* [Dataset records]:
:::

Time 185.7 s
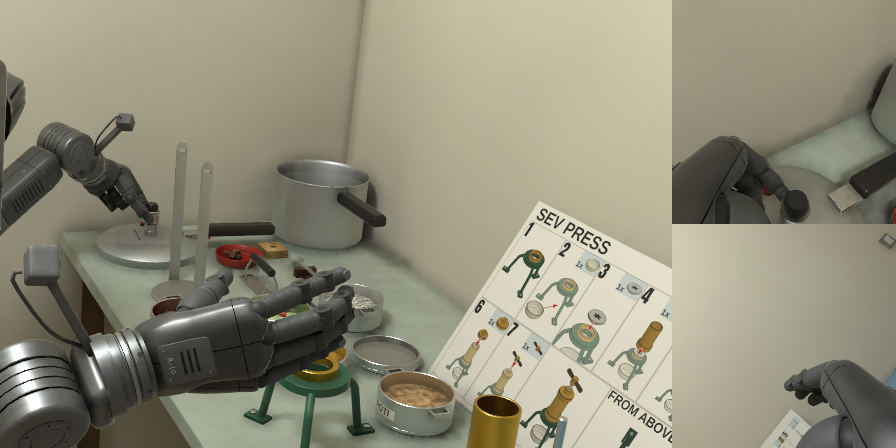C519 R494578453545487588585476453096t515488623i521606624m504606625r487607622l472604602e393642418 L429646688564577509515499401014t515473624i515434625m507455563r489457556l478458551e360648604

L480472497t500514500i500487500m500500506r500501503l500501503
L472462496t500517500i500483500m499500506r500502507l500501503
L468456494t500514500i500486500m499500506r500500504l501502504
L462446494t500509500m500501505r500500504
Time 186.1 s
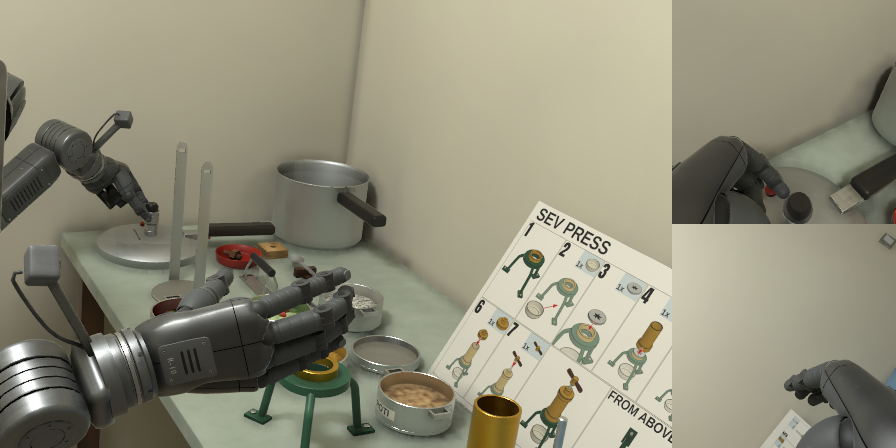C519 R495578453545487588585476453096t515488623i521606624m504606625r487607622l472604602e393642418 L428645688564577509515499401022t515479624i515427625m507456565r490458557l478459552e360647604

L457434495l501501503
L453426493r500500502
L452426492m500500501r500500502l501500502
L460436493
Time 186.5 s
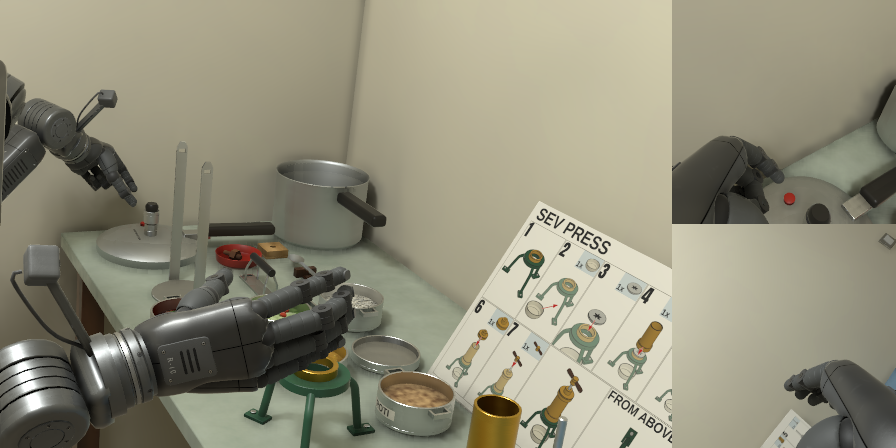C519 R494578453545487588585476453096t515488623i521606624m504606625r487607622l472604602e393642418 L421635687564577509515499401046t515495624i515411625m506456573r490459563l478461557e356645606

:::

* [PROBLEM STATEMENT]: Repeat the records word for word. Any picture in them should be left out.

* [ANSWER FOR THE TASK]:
Time 185.7 s
C519 R494578453545487588585476453096t515488623i521606624m504606625r487607622l472604602e393642418 L429646688564577509515499401014t515473624i515434625m507455563r489457556l478458551e360648604

L480472497t500514500i500487500m500500506r500501503l500501503
L472462496t500517500i500483500m499500506r500502507l500501503
L468456494t500514500i500486500m499500506r500500504l501502504
L462446494t500509500m500501505r500500504
Time 186.1 s
C519 R495578453545487588585476453096t515488623i521606624m504606625r487607622l472604602e393642418 L428645688564577509515499401022t515479624i515427625m507456565r490458557l478459552e360647604

L457434495l501501503
L453426493r500500502
L452426492m500500501r500500502l501500502
L460436493
Time 186.5 s
C519 R494578453545487588585476453096t515488623i521606624m504606625r487607622l472604602e393642418 L421635687564577509515499401046t515495624i515411625m506456573r490459563l478461557e356645606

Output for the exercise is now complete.